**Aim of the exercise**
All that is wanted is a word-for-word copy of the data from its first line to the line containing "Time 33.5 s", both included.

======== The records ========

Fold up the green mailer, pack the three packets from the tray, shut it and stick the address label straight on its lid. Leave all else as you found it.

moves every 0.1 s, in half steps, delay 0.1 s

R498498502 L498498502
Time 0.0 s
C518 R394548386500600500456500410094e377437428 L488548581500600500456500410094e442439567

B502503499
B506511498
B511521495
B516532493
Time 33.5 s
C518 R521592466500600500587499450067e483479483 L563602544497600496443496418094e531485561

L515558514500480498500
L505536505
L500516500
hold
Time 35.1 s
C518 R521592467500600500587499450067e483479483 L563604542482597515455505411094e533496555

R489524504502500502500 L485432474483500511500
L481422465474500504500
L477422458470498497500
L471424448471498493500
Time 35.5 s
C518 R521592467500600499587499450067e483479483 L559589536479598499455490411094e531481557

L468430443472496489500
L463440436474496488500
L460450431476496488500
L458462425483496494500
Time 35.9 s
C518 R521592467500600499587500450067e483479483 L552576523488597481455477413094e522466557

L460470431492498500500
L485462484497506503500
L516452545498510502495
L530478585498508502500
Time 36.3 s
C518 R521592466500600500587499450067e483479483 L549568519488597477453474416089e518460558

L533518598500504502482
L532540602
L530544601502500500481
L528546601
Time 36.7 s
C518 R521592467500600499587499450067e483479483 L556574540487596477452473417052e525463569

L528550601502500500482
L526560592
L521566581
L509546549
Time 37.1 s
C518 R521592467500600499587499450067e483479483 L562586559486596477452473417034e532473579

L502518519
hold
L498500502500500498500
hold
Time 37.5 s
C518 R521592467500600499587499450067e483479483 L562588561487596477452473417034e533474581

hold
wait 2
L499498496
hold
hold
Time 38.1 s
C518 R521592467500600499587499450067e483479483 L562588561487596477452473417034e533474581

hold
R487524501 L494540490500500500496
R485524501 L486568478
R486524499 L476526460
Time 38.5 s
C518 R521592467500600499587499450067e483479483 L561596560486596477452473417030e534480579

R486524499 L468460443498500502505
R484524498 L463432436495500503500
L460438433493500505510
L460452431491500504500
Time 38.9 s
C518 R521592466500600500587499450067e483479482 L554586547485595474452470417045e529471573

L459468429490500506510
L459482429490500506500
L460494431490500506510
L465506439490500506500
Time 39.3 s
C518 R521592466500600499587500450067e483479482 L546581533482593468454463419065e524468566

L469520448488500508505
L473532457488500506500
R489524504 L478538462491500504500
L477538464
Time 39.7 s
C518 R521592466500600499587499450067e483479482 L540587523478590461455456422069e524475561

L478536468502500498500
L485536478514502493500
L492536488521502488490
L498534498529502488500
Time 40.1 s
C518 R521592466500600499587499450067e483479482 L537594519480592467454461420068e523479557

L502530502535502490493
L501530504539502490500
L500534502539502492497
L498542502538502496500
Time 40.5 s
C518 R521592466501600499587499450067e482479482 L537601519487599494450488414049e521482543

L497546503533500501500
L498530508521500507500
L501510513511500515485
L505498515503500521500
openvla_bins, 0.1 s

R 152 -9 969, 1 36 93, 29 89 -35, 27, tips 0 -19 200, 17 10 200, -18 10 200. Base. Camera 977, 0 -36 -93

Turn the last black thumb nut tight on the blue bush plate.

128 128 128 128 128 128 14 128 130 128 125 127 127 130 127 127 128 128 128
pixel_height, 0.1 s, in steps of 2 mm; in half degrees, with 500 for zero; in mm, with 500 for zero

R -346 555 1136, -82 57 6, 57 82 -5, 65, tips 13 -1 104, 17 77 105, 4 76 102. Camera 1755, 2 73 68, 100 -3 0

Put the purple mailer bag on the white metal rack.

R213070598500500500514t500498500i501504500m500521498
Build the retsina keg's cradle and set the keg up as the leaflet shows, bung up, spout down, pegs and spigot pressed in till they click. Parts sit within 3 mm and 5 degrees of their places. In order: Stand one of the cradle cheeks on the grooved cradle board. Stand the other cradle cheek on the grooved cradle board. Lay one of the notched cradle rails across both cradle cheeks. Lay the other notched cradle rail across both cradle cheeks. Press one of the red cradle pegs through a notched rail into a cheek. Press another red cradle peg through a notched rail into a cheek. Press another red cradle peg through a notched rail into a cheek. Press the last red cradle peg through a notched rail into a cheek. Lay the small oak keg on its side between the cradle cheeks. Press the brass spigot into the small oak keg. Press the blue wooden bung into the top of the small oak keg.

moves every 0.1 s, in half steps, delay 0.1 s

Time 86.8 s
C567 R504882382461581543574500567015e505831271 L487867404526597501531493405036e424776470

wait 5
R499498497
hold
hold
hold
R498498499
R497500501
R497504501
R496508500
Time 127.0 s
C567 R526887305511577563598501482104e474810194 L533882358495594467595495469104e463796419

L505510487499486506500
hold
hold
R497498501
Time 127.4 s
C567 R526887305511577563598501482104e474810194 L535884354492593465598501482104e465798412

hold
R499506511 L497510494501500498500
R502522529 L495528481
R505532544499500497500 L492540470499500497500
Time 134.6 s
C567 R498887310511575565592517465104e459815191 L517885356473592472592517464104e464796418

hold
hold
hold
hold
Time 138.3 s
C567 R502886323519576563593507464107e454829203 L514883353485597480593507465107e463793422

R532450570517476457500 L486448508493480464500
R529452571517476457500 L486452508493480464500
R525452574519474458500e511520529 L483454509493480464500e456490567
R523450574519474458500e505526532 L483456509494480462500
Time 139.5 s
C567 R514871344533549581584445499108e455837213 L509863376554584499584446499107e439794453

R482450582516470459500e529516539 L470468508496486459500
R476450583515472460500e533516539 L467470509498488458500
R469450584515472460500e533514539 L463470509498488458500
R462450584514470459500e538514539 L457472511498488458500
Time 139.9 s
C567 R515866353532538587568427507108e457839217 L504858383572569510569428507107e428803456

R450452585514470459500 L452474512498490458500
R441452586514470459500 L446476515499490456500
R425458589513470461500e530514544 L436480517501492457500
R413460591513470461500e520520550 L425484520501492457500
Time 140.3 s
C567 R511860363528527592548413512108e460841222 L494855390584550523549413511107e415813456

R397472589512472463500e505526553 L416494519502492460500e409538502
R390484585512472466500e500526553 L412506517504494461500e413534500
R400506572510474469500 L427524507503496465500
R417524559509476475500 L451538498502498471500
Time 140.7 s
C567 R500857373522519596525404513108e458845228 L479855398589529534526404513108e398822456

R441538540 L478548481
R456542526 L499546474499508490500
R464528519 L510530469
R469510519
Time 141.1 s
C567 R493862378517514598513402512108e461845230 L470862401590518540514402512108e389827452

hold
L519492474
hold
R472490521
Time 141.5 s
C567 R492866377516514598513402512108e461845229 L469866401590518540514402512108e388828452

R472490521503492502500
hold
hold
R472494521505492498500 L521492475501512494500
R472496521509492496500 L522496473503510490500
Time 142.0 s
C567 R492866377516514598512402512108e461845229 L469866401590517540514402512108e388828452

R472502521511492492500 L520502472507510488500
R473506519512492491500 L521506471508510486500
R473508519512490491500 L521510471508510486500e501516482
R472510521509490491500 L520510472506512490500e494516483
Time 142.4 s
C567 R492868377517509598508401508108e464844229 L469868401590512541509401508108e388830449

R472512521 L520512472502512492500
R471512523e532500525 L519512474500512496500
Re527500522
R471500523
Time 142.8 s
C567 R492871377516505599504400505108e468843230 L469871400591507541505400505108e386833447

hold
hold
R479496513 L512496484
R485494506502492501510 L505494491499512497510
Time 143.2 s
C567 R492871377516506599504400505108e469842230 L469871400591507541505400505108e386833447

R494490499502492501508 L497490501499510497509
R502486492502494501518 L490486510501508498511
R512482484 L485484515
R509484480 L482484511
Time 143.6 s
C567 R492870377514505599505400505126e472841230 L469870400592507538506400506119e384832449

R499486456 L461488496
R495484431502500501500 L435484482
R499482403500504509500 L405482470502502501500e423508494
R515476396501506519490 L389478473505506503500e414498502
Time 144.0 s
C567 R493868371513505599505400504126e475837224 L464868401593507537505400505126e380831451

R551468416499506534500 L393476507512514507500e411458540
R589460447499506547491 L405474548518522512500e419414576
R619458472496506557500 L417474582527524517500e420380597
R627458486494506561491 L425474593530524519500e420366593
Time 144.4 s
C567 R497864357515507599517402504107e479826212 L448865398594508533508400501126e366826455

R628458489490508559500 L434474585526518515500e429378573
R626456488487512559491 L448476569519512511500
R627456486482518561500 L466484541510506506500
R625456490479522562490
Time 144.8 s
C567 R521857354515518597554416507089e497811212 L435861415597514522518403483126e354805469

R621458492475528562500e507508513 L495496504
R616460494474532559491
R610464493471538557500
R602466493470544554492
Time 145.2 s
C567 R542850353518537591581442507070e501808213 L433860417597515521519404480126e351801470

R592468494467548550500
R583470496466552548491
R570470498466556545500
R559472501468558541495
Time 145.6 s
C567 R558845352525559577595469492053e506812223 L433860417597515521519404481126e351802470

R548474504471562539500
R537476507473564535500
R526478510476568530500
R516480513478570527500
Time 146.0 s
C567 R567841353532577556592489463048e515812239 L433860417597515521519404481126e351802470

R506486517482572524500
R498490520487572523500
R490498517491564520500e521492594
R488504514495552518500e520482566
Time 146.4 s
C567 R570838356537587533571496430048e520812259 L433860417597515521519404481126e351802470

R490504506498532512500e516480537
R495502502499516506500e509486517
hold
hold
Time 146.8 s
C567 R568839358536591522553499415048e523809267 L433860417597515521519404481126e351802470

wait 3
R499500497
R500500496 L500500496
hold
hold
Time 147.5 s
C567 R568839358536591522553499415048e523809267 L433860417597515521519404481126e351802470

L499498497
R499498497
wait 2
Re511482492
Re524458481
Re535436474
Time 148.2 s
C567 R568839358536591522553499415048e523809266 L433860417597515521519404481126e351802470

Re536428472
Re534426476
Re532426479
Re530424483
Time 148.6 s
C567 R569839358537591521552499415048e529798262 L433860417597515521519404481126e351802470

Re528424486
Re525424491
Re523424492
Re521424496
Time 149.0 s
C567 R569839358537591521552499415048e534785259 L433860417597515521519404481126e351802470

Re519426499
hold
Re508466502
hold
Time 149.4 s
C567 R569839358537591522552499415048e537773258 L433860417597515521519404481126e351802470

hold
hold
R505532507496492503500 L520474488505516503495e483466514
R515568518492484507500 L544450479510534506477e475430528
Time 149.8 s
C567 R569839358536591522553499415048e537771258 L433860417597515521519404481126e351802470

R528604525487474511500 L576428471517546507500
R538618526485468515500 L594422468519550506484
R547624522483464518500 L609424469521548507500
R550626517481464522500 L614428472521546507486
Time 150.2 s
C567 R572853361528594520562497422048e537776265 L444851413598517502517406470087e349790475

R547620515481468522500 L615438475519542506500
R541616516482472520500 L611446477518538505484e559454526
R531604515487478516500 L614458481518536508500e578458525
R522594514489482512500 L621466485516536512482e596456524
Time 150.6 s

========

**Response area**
Fold up the green mailer, pack the three packets from the tray, shut it and stick the address label straight on its lid. Leave all else as you found it.

moves every 0.1 s, in half steps, delay 0.1 s

R498498502 L498498502
Time 0.0 s
C518 R394548386500600500456500410094e377437428 L488548581500600500456500410094e442439567

B502503499
B506511498
B511521495
B516532493
Time 33.5 s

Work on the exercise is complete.